Ever Vail: LEED-Certified Multi-Use Development
Vail Resorts, Inc. has announced more detailed plans for making the $1 billion Ever Vail the largest LEED-certified, multi-use resort development project in the nation.
"...This past June, Ever Vail was accepted into the pilot program for LEED's new "Neighborhood Development" certification program, putting it on the path to becoming the largest LEED-certified project for resort use in the U.S...."
"Ever Vail is located on a true "Brownfield" site at the base of Vail Mountain, currently known as West LionsHead, and will consist of over one million square feet of mixed-use space including residences, a hotel, offices, retail shops and restaurants, mountain operations facilities, a public parking garage, a new gondola and related skier portal and a public park." Principal features are listed below:
-- Use only woods certified by the Forest Stewardship Council and local area beetle-kill Lodgepole pine trees in building construction. A Vail Valley company is currently working with the U.S. Forest Service to establish a procedure for reclaiming the dying trees to be used in the project. Wherever possible, the Company will purchase and incorporate local and regional "green" materials for construction.
-- Incorporate a geothermal process (ground source heat pumps) to harness energy that would be used for snowmelt. Coils of durable material are embedded deep into the earth below. A fluid within the coil collects heat from the earth and distributes it through surface streets and sidewalks to melt the snow.

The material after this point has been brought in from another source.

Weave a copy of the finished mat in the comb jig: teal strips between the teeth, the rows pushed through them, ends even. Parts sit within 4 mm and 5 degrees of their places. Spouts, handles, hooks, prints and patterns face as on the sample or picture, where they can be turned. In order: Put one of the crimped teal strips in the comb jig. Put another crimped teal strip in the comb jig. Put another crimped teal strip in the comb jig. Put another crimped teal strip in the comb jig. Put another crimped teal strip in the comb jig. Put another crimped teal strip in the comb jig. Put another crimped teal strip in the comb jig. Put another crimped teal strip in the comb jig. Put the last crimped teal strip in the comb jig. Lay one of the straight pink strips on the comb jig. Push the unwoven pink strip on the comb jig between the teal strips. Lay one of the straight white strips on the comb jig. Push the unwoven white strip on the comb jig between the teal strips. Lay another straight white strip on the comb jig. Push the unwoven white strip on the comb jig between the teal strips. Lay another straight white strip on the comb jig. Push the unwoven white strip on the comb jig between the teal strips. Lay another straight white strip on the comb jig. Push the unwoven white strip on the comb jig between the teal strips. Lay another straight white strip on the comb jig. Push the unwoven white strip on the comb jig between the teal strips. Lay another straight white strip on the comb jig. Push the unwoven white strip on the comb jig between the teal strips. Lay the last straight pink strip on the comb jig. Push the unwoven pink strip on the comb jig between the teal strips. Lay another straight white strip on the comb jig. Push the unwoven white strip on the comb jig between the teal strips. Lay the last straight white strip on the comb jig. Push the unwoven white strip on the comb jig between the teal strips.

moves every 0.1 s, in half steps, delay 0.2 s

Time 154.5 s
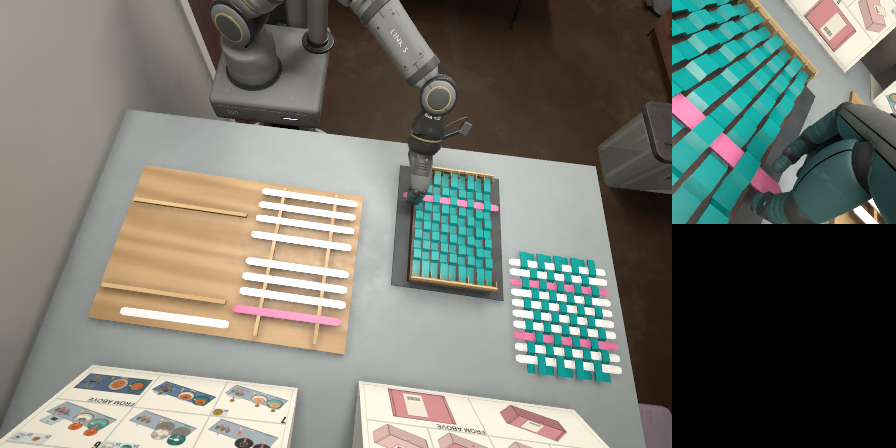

-- Install small hydro micro-turbines in Gore Creek to power the outdoor streetscape lighting in public areas.
-- Preserve and enhance existing wetlands and Red Sandstone Creek through a new storm water runoff management system.
-- Include significant affordable housing on-site (see below), helping to meet many of the diversity requirements of the LEED program.
-- Use reclaimed water from snowmelt for use as "gray water" in the toilets, rather than using potable water. Create a "closed-loop" gray water system for washing all mountain operations vehicles, such as snowcats and snowmobiles at the site of the new mountain operations maintenance yard. Finally, use a large amount of reclaimed water from the snowmelt system to augment flows in Red Sandstone Creek.
-- Orient all buildings to maximize the natural light, thereby creating greater energy efficiency.
-- Incorporate green, living roofs on several of the buildings within the project. A "green" roof is a system in which natural materials such as soil and indigenous grasses cover the roof structure to help reduce solar heat accumulation and storm water runoff.
-- Implement an erosion control program so as to mitigate any potential erosion during construction.
-- Establish a "flex car" program to minimize vehicle emissions on the I-70 corridor between Denver International Airport and Vail. Vail Resorts would provide a fleet of cars for owners of properties in Ever Vail to use while in town, thereby reducing the total number of cars in the valley and encouraging owners to use shuttle service and public transportation to and from the valley.